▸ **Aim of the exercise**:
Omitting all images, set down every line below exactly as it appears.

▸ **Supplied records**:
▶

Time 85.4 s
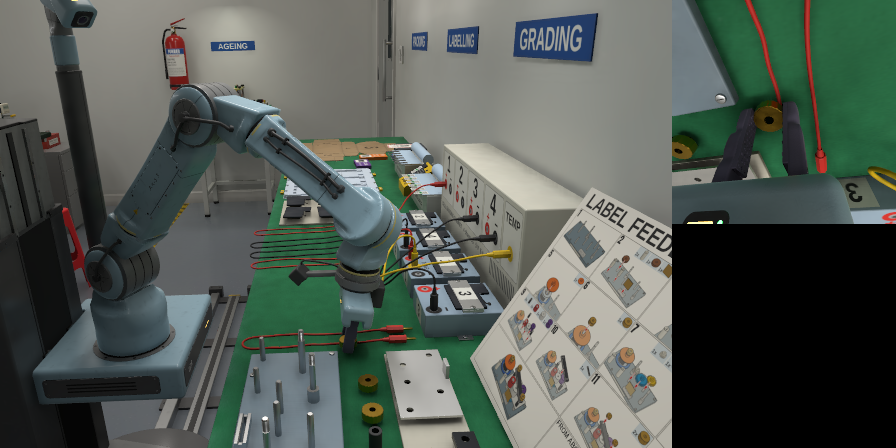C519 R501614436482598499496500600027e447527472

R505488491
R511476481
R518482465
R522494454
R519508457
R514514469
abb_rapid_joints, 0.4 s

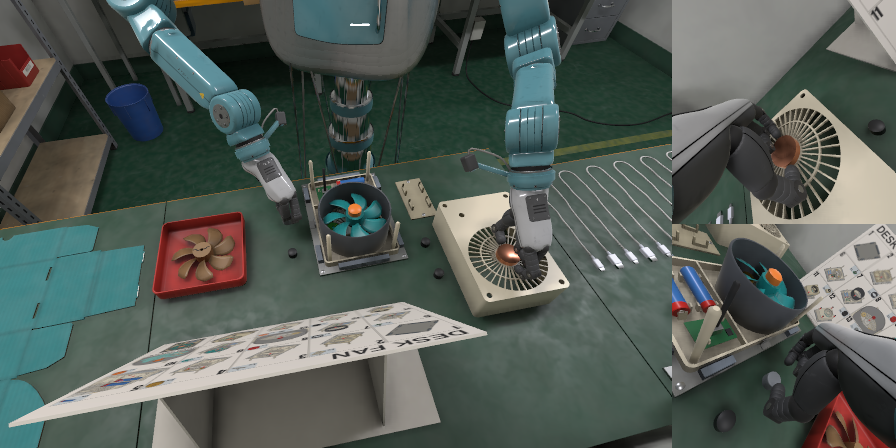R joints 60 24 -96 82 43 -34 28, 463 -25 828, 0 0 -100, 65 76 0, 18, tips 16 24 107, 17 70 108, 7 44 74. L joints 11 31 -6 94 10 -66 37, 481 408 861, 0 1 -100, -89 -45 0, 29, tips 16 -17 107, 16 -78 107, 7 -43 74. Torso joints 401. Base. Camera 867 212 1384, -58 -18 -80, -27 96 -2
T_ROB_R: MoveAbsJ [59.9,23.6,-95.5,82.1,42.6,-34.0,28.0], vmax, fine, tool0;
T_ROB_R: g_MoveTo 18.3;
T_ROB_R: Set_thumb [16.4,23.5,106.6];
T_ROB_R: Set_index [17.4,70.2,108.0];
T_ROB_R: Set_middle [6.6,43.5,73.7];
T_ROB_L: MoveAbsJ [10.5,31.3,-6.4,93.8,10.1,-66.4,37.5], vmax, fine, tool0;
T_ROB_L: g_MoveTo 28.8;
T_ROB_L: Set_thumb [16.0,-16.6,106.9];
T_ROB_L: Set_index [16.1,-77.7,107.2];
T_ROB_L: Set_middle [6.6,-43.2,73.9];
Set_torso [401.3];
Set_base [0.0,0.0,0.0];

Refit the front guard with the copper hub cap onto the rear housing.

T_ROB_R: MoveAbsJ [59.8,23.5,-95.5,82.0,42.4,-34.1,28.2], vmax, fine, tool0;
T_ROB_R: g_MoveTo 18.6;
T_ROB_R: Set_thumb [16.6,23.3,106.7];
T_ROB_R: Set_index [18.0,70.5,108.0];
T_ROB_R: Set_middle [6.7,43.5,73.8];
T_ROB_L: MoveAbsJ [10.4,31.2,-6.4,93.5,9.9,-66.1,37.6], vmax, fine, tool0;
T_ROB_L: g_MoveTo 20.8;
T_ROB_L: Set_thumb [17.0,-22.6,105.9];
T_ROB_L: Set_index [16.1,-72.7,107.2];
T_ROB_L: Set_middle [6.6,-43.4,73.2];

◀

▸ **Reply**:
Time 85.4 s
C519 R501614436482598499496500600027e447527472

R505488491
R511476481
R518482465
R522494454
R519508457
R514514469
abb_rapid_joints, 0.4 s

R joints 60 24 -96 82 43 -34 28, 463 -25 828, 0 0 -100, 65 76 0, 18, tips 16 24 107, 17 70 108, 7 44 74. L joints 11 31 -6 94 10 -66 37, 481 408 861, 0 1 -100, -89 -45 0, 29, tips 16 -17 107, 16 -78 107, 7 -43 74. Torso joints 401. Base. Camera 867 212 1384, -58 -18 -80, -27 96 -2
T_ROB_R: MoveAbsJ [59.9,23.6,-95.5,82.1,42.6,-34.0,28.0], vmax, fine, tool0;
T_ROB_R: g_MoveTo 18.3;
T_ROB_R: Set_thumb [16.4,23.5,106.6];
T_ROB_R: Set_index [17.4,70.2,108.0];
T_ROB_R: Set_middle [6.6,43.5,73.7];
T_ROB_L: MoveAbsJ [10.5,31.3,-6.4,93.8,10.1,-66.4,37.5], vmax, fine, tool0;
T_ROB_L: g_MoveTo 28.8;
T_ROB_L: Set_thumb [16.0,-16.6,106.9];
T_ROB_L: Set_index [16.1,-77.7,107.2];
T_ROB_L: Set_middle [6.6,-43.2,73.9];
Set_torso [401.3];
Set_base [0.0,0.0,0.0];

Refit the front guard with the copper hub cap onto the rear housing.

T_ROB_R: MoveAbsJ [59.8,23.5,-95.5,82.0,42.4,-34.1,28.2], vmax, fine, tool0;
T_ROB_R: g_MoveTo 18.6;
T_ROB_R: Set_thumb [16.6,23.3,106.7];
T_ROB_R: Set_index [18.0,70.5,108.0];
T_ROB_R: Set_middle [6.7,43.5,73.8];
T_ROB_L: MoveAbsJ [10.4,31.2,-6.4,93.5,9.9,-66.1,37.6], vmax, fine, tool0;
T_ROB_L: g_MoveTo 20.8;
T_ROB_L: Set_thumb [17.0,-22.6,105.9];
T_ROB_L: Set_index [16.1,-72.7,107.2];
T_ROB_L: Set_middle [6.6,-43.4,73.2];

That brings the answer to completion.